The beloved Department of Licenses and Inspections is the dream vehicle for Danza's dyspeptic former costar, Danny DeVito, to guest-star as a customer-service manager. The agency, known for its speed and cordial service, is prime fodder for a bruising new comedy, It's Always "Some Day" at L&I.

A City Council hooked on perks - DROP, cars, a fat budget in a fiscal crisis, three-month paid vacations - is jonesing for A&E's Intervention, "in which people confront their darkest demons and seek a route to redemption." The show would profile people whose "compulsive behavior has brought them to a point of personal crisis and estranged them from their friends and loved ones," according to the show's Web site - as good a description of Council members as any.

When the doomsday "Plan C" clock was ticking, Mayor Nutter resembled 24's intense Jack Bauer, racing to Harrisburg strapped to a budgetary bomb, disaster lurking at any hour. This municipal version lost much of its power and credibility when it dragged on for 80 24s.

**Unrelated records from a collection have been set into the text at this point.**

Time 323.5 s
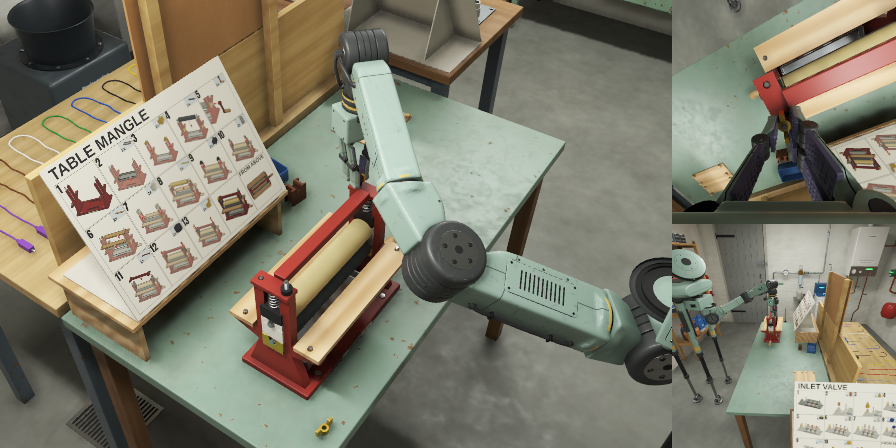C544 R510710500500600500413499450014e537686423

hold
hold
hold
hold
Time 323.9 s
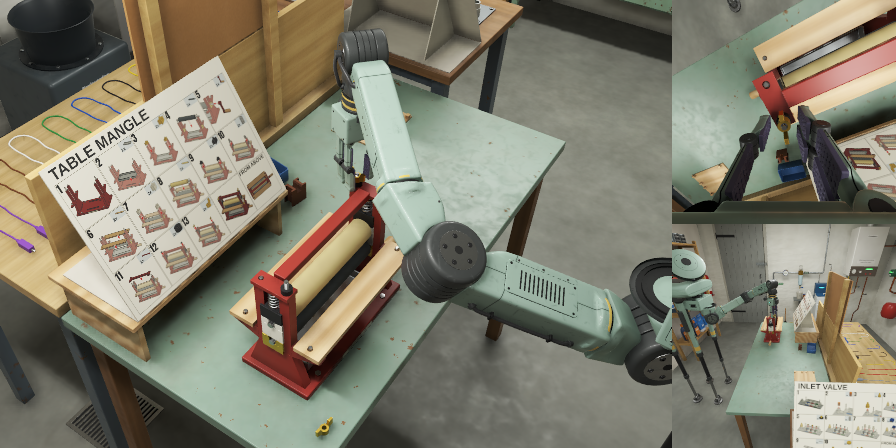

The Board of Revision of Taxes, staffed with geriatric do-nothings, is The Golden Girls meets The Office. Actually, many government entities resemble The Office. Except they're not funny. And no one would watch. Unless the BRT could be turned into a Japanese game show with plenty of goo and public humiliation. Or, better yet, send everyone on The Amazing Race with the explicit promise of their never coming back, a gift to us all.

There's excellent programming fodder beyond the city limits. Jim Matthews, Joe Hoeffel, and Bruce Castor, the dysfunctional managers of Montgomery County, deliver as much fireworks as any episode in Bravo's Housewives empire - without the champagne, acrylic nails, table tossing, or hair-extension-pulling. (Maybe that's what's missing in Norristown.) The Real Commissioners of MontCo would prove, once and for all, that petty suburban bureaucrats can launch catfights as nasty as those of any bevy of NFL or Jersey contractors' wives. Jim and Joe would star as alpha dudes hell-bent on making the upstart, pin-striped Bruce rue the day he ever left the D.A.'s Office.

Who are we calling fat? The Pennsylvania legislature, 50 senators, 203 House members and, with 2,919 employees, the largest staff in the nation. Can it be any surprise that Pennsylvania turns out to be the slowest, too, last in the nation to pass a budget? Legislators cut or taxed almost anything that wasn't bolted to the Capitol floor. However, if a budget item benefits legislators, there's always room for more, such as $100 million just allocated for walking-around money - though, in the legislature's case, it's most likely sitting-around money.

The place is so ripe for The Biggest Loser. Put these fat cats on killer diets and workouts. That way, Harrisburg would shed elected officials, special interests, slush funds, and waste and shrink itself down to an idyllic green pasture.